To get started with ValidEx, simply install the package using pip:

pip install validex

⛓️ Quick Start

import validex
from pydantic import BaseModel


class Superhero(BaseModel):
    name: str
    age: int
    power: str
    enemies: list[str]


def main():
    app = validex.App()

    app.add("https://www.britannica.com/topic/list-of-superheroes-2024795")
    app.add("*.txt")
    app.add("*.pdf")
    app.add("*.md")

    superheroes = app.extract(Superhero)
    print(f"Extracted superheroes: {list(superheroes)}")

    first_hero = app.extract_first(Superhero)
    print(f"First extracted hero: {first_hero}")
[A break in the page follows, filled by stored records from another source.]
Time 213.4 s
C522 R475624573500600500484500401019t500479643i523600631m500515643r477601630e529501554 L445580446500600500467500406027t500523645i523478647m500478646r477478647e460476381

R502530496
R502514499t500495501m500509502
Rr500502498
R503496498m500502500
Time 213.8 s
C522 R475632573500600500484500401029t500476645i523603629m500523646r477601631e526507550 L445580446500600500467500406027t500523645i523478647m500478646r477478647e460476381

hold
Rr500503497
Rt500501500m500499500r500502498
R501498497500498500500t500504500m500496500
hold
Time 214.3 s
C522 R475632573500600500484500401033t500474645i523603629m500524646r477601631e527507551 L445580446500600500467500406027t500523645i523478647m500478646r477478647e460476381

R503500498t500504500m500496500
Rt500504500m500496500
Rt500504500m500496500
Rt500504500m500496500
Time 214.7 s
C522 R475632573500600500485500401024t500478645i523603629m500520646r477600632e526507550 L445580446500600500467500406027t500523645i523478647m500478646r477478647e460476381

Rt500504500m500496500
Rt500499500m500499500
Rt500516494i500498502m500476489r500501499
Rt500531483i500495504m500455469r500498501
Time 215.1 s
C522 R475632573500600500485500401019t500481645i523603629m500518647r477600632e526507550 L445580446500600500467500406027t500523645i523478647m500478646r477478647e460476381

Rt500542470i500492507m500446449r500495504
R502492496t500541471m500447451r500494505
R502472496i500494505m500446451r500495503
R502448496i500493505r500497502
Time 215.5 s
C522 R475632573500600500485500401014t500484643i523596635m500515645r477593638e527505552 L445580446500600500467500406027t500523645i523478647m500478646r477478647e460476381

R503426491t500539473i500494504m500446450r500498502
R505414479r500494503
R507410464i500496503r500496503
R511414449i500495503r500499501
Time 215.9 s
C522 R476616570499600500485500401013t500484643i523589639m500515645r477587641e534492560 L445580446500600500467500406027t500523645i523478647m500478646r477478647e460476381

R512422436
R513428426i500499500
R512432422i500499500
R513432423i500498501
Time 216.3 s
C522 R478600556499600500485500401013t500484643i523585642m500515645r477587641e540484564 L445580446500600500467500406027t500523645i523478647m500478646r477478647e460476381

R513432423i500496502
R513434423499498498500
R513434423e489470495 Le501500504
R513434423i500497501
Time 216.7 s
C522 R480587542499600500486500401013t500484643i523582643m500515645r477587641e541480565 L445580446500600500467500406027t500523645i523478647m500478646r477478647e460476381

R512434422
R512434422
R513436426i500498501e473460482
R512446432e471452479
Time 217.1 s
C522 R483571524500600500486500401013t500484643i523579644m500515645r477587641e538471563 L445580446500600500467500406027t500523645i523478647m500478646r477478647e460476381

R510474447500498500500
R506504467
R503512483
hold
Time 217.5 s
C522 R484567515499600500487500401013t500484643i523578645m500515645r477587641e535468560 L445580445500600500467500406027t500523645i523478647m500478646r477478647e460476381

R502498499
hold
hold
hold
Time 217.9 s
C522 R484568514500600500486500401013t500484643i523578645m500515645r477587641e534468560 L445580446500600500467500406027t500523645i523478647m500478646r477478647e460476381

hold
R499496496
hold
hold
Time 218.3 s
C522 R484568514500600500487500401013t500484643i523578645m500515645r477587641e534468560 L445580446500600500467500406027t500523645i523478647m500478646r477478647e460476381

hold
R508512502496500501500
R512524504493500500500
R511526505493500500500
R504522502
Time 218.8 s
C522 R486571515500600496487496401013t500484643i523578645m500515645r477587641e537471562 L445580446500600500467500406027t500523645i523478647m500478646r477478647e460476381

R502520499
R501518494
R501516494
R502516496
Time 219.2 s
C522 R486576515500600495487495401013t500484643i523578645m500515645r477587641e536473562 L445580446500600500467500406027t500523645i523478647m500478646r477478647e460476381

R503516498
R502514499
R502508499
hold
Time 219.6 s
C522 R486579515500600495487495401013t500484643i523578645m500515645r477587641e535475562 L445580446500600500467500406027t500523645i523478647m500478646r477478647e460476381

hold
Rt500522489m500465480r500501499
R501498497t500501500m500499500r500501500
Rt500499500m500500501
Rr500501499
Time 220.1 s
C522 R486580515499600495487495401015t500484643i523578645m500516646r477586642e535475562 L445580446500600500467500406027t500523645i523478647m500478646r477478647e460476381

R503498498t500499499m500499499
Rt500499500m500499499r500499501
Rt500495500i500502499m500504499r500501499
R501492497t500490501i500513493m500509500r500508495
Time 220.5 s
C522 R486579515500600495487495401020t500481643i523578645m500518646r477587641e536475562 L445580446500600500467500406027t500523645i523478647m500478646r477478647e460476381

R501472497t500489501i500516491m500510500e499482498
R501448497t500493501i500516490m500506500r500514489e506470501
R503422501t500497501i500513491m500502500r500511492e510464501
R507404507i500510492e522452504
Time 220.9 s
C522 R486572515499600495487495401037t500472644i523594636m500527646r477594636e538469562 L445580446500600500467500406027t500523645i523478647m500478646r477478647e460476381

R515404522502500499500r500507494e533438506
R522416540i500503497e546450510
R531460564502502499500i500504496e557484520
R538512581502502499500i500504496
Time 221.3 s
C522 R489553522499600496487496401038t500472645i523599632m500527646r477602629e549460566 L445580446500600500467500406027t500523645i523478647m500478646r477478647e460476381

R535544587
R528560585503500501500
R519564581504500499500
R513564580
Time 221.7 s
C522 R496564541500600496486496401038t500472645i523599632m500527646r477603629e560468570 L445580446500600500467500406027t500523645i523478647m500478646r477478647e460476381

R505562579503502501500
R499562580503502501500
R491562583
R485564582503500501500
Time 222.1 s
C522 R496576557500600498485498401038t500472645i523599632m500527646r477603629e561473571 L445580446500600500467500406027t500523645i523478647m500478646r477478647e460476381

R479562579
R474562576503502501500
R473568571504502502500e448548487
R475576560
    print(f"Total cost: ${app.cost()}")
    print(f"Total usage: {app.usage}")


if __name__ == "__main__":
    main()
[
    (
        Superhero(
            name="Batman",
            age=81,
            power="Brilliant detective skills, martial arts",
            enemies=["Joker", "Penguin"],
        ),
        {"url": "https://www.britannica.com/topic/list-of-superheroes-2024795"},
    ),
    (
        Superhero(
            name="Wonder Woman",
            age=80,
            power="Superhuman strength, speed, agility",
            enemies=["Ares", "Cheetah"],
        ),
        {"url": "https://www.britannica.com/topic/list-of-superheroes-2024795"},
    ),
    (
        Superhero(
            name="Spider-Man",
            age=59,
            power="Wall-crawling, spider sense",
            enemies=["Green Goblin", "Venom"],
        ),
        {"url": "https://www.britannica.com/topic/list-of-superheroes-2024795"},
    ),
    (
        Superhero(
            name="Captain America",
            age=101,
            power="Super soldier serum, shield",
            enemies=["Red Skull", "Hydra"],
        ),
        {"url": "https://www.britannica.com/topic/list-of-superheroes-2024795"},
    ),
    (
        Superhero(
            name="Superman", age=35, power="Flight", enemies=["Lex Luthor", "Doomsday"]
        ),
        {"url": "https://www.britannica.com/robots.txt"},
    ),
    (
        Superhero(
            name="Wonder Woman",
            age=30,
            power="Super Strength",
            enemies=["Ares", "Cheetah"],
        ),
        {"url": "https://www.britannica.com/robots.txt"},
    ),
    (
        Superhero(
            name="Spider-Man",
            age=25,
            power="Wall-crawling",
            enemies=["Green Goblin", "Venom"],
        ),
        {"url": "https://www.britannica.com/robots.txt"},
    ),
]

Hallucinations and autofix

class Superhero(BaseModel):
    name: str
    age: int
    power: str
    enemies: list[str]

    def fix(self):
        # Logic to auto fix and normalize the generated data
        if self.age < 0:
            self.age = 0

    def check_hallucinations(self):
        # Check name
        if not re.match(r"^[A-Za-z\s-]+$", self.name):
            raise ValueError(f"Name '{self.name}' contains unusual characters")

        # Check age
        if self.age < 0 or self.age > 1000:
            raise ValueError(f"Age {self.age} seems unrealistic")

        # Check power
        if len(self.power) > 50:
            raise ValueError("Power description is unusually long")

        # Check enemies
        if len(self.enemies) > 10:
            raise ValueError("Unusually high number of enemies")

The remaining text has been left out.